Jack Van Impe - Criticisms

Criticisms

Dr. Jack Van Impe has been criticized as an "armchair prophet" and charlatan due to his unaccredited doctoral degree and 20-year record of for-profit video sales.

His doctoral degree was obtained at Pacific International University, a secular institution with no theological component.

For over 20 years, Impe has sold low-budget films supplementing teachings from his television program. These films depict themes of apocalypse, Christ's second-coming, modern oppression of Christians and dystopian themes. The films range from $9.99 - $39.99, and market without any "free" online alternative. Many of the predictions in the films have been false and rebuffed, most notably his predictions about a "seven year tribulation" sparked by the now flat Y2K bug beginning in the year 2000, in the film "2000: Time Bomb".

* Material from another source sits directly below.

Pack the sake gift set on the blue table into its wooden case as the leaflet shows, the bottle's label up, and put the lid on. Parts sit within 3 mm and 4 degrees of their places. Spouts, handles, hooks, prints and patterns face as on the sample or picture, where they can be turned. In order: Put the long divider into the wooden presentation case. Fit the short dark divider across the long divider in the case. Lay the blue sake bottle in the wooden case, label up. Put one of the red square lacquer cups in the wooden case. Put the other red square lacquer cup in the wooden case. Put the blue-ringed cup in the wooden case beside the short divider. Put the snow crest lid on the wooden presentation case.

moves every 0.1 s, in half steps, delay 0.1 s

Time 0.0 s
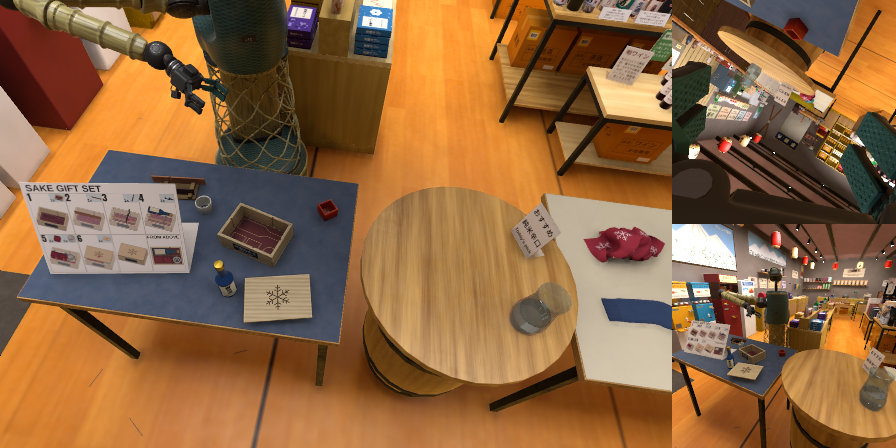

Van Impe once calculated and claimed that the word "computers" added up to 666, the number of the beast. He goes on the say how the antichrist will use computers to keep track of people during the end times. At the end of his program, he proceeds to plug his website and allows visitors to purchase his videos and books.

He also believes the "pagan" 2012 Mayan prophecy about the end of the world, despite the fact the Bible makes no reference to it, and forbids setting dates. He claims to not set dates about the rapture or the second coming, however answers to questions posted on his website, and statements made on his television program would seem to state otherwise.